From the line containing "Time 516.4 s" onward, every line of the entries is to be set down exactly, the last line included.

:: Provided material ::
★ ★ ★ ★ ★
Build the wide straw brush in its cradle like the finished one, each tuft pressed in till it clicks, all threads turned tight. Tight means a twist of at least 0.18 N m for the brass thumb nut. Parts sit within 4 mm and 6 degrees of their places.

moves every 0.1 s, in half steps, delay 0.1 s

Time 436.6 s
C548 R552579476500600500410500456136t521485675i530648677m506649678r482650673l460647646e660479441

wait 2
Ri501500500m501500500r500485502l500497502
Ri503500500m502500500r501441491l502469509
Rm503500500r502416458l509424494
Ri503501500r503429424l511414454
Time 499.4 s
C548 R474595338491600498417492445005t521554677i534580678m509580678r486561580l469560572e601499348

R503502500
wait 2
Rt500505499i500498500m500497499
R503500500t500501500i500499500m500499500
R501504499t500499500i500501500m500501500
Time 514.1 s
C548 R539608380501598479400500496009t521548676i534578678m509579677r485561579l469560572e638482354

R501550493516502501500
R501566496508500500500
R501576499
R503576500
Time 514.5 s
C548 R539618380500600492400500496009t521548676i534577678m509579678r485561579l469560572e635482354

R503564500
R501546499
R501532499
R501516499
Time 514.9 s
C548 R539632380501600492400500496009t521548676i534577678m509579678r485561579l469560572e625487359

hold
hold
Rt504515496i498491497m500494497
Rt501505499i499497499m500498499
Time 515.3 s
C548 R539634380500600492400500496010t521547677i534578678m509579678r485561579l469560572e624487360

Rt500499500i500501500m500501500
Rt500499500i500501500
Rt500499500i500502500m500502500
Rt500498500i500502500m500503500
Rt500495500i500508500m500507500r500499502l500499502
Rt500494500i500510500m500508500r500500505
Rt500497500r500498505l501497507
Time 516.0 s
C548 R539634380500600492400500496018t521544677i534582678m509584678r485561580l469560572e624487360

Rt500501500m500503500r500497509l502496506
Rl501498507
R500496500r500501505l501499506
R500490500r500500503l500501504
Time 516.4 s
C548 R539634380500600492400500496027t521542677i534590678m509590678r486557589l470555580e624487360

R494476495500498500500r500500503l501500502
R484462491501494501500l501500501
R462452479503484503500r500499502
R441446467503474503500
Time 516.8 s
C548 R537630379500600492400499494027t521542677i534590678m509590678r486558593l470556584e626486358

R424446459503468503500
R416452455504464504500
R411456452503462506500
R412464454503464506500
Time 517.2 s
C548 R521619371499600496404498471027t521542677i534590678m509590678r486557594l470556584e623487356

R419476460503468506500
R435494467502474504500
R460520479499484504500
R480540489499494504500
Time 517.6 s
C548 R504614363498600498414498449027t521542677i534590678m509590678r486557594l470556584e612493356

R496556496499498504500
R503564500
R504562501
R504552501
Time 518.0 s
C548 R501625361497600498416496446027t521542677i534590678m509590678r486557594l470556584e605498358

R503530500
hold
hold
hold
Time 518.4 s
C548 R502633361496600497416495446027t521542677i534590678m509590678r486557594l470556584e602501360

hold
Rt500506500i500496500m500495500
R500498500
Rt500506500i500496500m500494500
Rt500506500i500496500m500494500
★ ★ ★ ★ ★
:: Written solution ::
Time 516.4 s
C548 R539634380500600492400500496027t521542677i534590678m509590678r486557589l470555580e624487360

R494476495500498500500r500500503l501500502
R484462491501494501500l501500501
R462452479503484503500r500499502
R441446467503474503500
Time 516.8 s
C548 R537630379500600492400499494027t521542677i534590678m509590678r486558593l470556584e626486358

R424446459503468503500
R416452455504464504500
R411456452503462506500
R412464454503464506500
Time 517.2 s
C548 R521619371499600496404498471027t521542677i534590678m509590678r486557594l470556584e623487356

R419476460503468506500
R435494467502474504500
R460520479499484504500
R480540489499494504500
Time 517.6 s
C548 R504614363498600498414498449027t521542677i534590678m509590678r486557594l470556584e612493356

R496556496499498504500
R503564500
R504562501
R504552501
Time 518.0 s
C548 R501625361497600498416496446027t521542677i534590678m509590678r486557594l470556584e605498358

R503530500
hold
hold
hold
Time 518.4 s
C548 R502633361496600497416495446027t521542677i534590678m509590678r486557594l470556584e602501360

hold
Rt500506500i500496500m500495500
R500498500
Rt500506500i500496500m500494500
Rt500506500i500496500m500494500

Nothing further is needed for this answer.